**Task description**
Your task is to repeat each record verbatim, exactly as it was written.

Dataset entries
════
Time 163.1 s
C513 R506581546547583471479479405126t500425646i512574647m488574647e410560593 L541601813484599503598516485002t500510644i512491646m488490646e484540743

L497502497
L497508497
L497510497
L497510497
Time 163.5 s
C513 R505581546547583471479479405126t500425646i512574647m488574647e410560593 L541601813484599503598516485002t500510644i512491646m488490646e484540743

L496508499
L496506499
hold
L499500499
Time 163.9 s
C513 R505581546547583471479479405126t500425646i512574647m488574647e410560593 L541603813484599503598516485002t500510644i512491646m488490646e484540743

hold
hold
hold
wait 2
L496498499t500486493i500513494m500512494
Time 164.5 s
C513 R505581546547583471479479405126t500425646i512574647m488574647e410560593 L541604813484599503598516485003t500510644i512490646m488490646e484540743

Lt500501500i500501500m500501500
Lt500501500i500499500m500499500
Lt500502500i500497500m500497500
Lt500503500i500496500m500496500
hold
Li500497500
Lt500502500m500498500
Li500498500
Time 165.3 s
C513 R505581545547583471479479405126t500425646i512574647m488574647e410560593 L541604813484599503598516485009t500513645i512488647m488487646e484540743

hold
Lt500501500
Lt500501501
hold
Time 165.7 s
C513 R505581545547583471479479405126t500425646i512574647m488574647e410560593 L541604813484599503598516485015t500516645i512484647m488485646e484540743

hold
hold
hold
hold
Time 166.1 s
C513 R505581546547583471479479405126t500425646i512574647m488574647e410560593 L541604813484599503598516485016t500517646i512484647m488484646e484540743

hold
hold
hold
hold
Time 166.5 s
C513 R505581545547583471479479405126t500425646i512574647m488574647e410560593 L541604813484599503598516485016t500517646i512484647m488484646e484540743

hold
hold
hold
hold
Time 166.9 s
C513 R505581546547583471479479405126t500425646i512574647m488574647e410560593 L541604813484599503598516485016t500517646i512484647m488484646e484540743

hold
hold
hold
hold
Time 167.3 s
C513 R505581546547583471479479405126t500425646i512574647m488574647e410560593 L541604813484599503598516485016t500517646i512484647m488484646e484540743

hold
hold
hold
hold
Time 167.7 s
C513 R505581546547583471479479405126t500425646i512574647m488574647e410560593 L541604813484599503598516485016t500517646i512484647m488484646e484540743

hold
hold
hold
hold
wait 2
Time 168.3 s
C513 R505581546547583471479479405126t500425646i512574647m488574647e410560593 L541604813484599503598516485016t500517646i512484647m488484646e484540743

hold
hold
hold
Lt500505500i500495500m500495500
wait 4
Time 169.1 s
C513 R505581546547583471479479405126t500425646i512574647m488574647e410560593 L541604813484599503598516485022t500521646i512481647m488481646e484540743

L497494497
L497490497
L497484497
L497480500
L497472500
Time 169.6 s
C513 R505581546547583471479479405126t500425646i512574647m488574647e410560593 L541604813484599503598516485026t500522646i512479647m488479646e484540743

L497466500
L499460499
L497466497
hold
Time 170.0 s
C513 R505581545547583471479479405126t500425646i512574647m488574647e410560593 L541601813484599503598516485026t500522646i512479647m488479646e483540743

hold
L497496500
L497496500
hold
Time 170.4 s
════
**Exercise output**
Time 163.1 s
C513 R506581546547583471479479405126t500425646i512574647m488574647e410560593 L541601813484599503598516485002t500510644i512491646m488490646e484540743

L497502497
L497508497
L497510497
L497510497
Time 163.5 s
C513 R505581546547583471479479405126t500425646i512574647m488574647e410560593 L541601813484599503598516485002t500510644i512491646m488490646e484540743

L496508499
L496506499
hold
L499500499
Time 163.9 s
C513 R505581546547583471479479405126t500425646i512574647m488574647e410560593 L541603813484599503598516485002t500510644i512491646m488490646e484540743

hold
hold
hold
wait 2
L496498499t500486493i500513494m500512494
Time 164.5 s
C513 R505581546547583471479479405126t500425646i512574647m488574647e410560593 L541604813484599503598516485003t500510644i512490646m488490646e484540743

Lt500501500i500501500m500501500
Lt500501500i500499500m500499500
Lt500502500i500497500m500497500
Lt500503500i500496500m500496500
hold
Li500497500
Lt500502500m500498500
Li500498500
Time 165.3 s
C513 R505581545547583471479479405126t500425646i512574647m488574647e410560593 L541604813484599503598516485009t500513645i512488647m488487646e484540743

hold
Lt500501500
Lt500501501
hold
Time 165.7 s
C513 R505581545547583471479479405126t500425646i512574647m488574647e410560593 L541604813484599503598516485015t500516645i512484647m488485646e484540743

hold
hold
hold
hold
Time 166.1 s
C513 R505581546547583471479479405126t500425646i512574647m488574647e410560593 L541604813484599503598516485016t500517646i512484647m488484646e484540743

hold
hold
hold
hold
Time 166.5 s
C513 R505581545547583471479479405126t500425646i512574647m488574647e410560593 L541604813484599503598516485016t500517646i512484647m488484646e484540743

hold
hold
hold
hold
Time 166.9 s
C513 R505581546547583471479479405126t500425646i512574647m488574647e410560593 L541604813484599503598516485016t500517646i512484647m488484646e484540743

hold
hold
hold
hold
Time 167.3 s
C513 R505581546547583471479479405126t500425646i512574647m488574647e410560593 L541604813484599503598516485016t500517646i512484647m488484646e484540743

hold
hold
hold
hold
Time 167.7 s
C513 R505581546547583471479479405126t500425646i512574647m488574647e410560593 L541604813484599503598516485016t500517646i512484647m488484646e484540743

hold
hold
hold
hold
wait 2
Time 168.3 s
C513 R505581546547583471479479405126t500425646i512574647m488574647e410560593 L541604813484599503598516485016t500517646i512484647m488484646e484540743

hold
hold
hold
Lt500505500i500495500m500495500
wait 4
Time 169.1 s
C513 R505581546547583471479479405126t500425646i512574647m488574647e410560593 L541604813484599503598516485022t500521646i512481647m488481646e484540743

L497494497
L497490497
L497484497
L497480500
L497472500
Time 169.6 s
C513 R505581546547583471479479405126t500425646i512574647m488574647e410560593 L541604813484599503598516485026t500522646i512479647m488479646e484540743

L497466500
L499460499
L497466497
hold
Time 170.0 s
C513 R505581545547583471479479405126t500425646i512574647m488574647e410560593 L541601813484599503598516485026t500522646i512479647m488479646e483540743

hold
L497496500
L497496500
hold
Time 170.4 s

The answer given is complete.